Principal Component Analysis (PCA) is a statistical technique aimed at simplifying the complexity of a dataset, while retaining as much variability from the original dataset as possible. This method is particularly valuable in the field of remote sensing as it can extract crucial information from multiple spectral bands.
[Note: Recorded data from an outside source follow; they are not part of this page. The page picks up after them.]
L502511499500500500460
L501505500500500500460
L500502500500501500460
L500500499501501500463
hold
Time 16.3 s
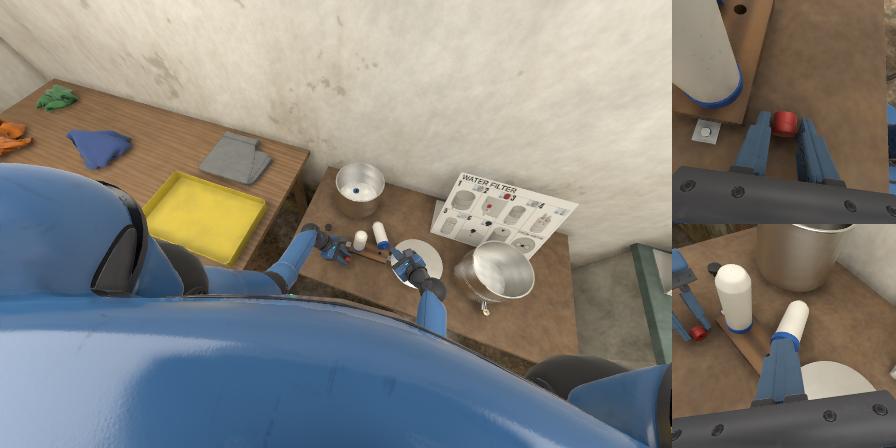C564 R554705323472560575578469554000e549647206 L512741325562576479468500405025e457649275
Previous studies have shown that the use of PCA to process parameters in biomass estimation based on Landsat imagery results in principal components that are more highly correlated with biomass than individual bands [33]. Simultaneously, studies have demonstrated that the optimal explained variance for PCA ranges between 98% and 99%, ensuring that the majority of data information is preserved, while reducing dimensionality [62]. In this study, the explained variance was set at 98%, aiming to effectively balance information retention and computational efficiency.

2.5.3. Feature Importance Analysis

Importance analysis was employed in this study to assess parameters that are sensitive to AGB in rubber plantations. This analysis involves determining the significance of all remote sensing variables used in relation to rubber plantation AGB, which was utilized for variable selection, model optimization, and the interpretation of model predictions [63]. The biomass of rubber plantation sample points is used as the dependent variable in this study. Various categories of features, such as spectral bands, vegetation indices, and texture parameters, are separately input into a Random Forest classifier to ascertain the features within each category that exhibit correlation with rubber plantation AGB.
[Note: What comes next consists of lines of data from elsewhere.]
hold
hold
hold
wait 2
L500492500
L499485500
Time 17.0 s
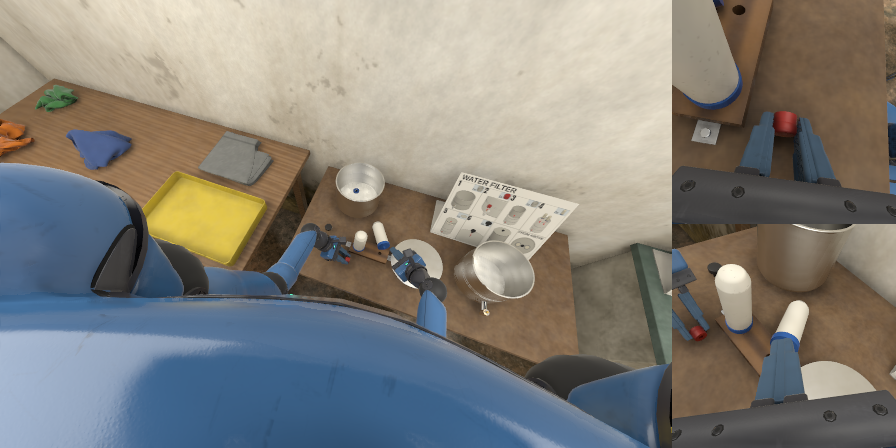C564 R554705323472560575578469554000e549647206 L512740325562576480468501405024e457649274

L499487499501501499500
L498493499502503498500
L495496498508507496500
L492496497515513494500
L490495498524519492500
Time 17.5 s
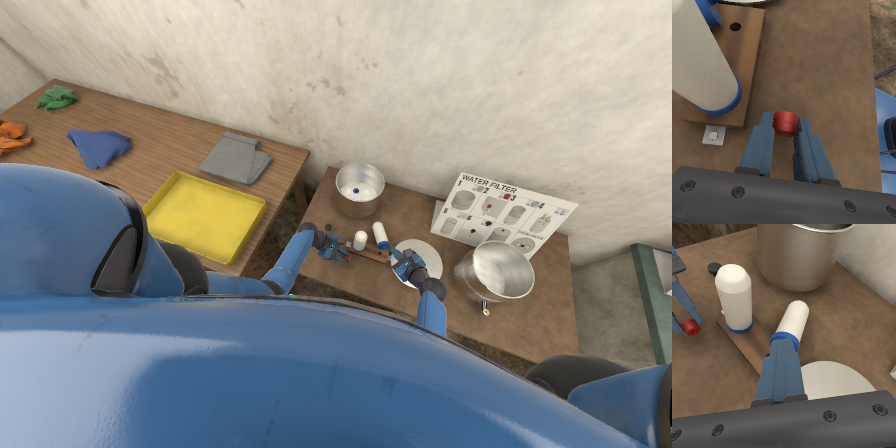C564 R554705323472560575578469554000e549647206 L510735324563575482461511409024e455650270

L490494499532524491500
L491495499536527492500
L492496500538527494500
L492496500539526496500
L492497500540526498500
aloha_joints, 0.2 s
2.5.4. Analysis of Boruta-Based Features

Boruta, which measures the importance of features by comparing them to a shadow variable, is a Random Forest-based feature selection algorithm whose main goal is to find the truly important features from a given set of features, filtering out those that have no significant impact [64]. Previous studies have shown that Boruta’s feature screening method outperforms Vita, the alignment method, and its variants Altmann and RFE; additionally, it is robust to both high and low dimensional data analysis [65]. In this study, the Boruta feature screening method was used to screen features for VIs, texture, and spectral bands, respectively, to analyze the features in each category that exhibit an important relationship with rubber plantation AGB.

2.5.5. Accuracy Assessment

To establish robust and practical models, it is crucial to effectively partition the training and validation samples. Thus, 64 sample points were divided into the training dataset (80%) and the test dataset (20%) using random stratified sampling. Repeated resampling with 10-fold cross-validation was used to evaluate the robustness of the models. Three accuracy evaluation metrics coefficients of determination (${\mathrm{R}}^2$), root mean square error (RMSE) and mean absolute error (MAE) were employed to assess the model performance.
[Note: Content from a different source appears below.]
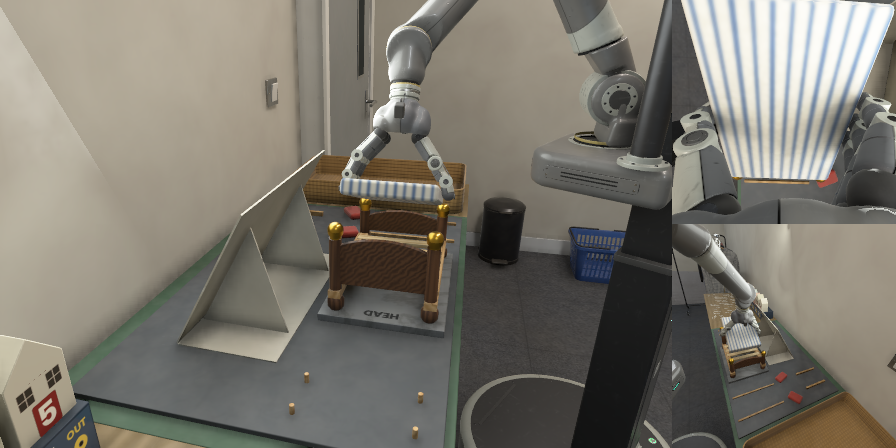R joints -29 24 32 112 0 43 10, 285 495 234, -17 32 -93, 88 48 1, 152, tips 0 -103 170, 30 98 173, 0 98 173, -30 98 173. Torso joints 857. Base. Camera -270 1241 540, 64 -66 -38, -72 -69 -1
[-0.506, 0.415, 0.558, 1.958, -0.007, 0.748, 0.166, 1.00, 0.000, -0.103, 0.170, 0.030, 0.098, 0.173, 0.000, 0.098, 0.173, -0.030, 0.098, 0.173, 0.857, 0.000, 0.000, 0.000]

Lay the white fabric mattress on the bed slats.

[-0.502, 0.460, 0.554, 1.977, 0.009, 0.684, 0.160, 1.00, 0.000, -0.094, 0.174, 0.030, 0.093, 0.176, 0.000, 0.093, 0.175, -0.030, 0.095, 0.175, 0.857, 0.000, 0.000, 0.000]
The workflow of the AGB estimation of rubber plantations is shown in Figure 2. Initially, we extracted remote sensing parameters from pre-processed Harmonized Sentinel-2 MSI satellite imagery, along with field-collected plot data, to form training and testing datasets. Different parameter selection methods were employed to obtain diverse remote sensing parameter datasets, which were then utilized in conjunction with four machine learning techniques to construct regression models. Subsequently, the robustness of the models was estimated through a 10-fold cross-validation approach with repeated sampling. Finally, three accuracy evaluation metrics were utilized to assess model performance and determine the optimal remote sensing parameters for estimating rubber forest AGB.

3. Results

3.1. Correlation Analysis

To establish the predictive model between AGB and spectral parameters in rubber plantations, we conducted a Spearman’s correlation coefficient analysis using nine spectral parameters obtained from Sentinel-2 satellite imagery (Figure 3a). The results indicate that several spectral parameters are strongly correlated with each other. Specifically, four pairs of parameters showed a high correlation (|r| ≥ 0.9)—green band vs. red edge band 1, NIR band vs. red edge band 2, NIR band vs. red edge band 3, and red edge band 2 vs. red edge band 3. Additionally, the NIR band and red edge band 3 exhibited the highest positive correlation with an r of 0.98. Conversely, the NIR band and red band showed the highest negative correlation, with an r of −0.58. For the spectral features, the red edge band 1 exhibited the highest correlation with AGB, with an r of 0.42.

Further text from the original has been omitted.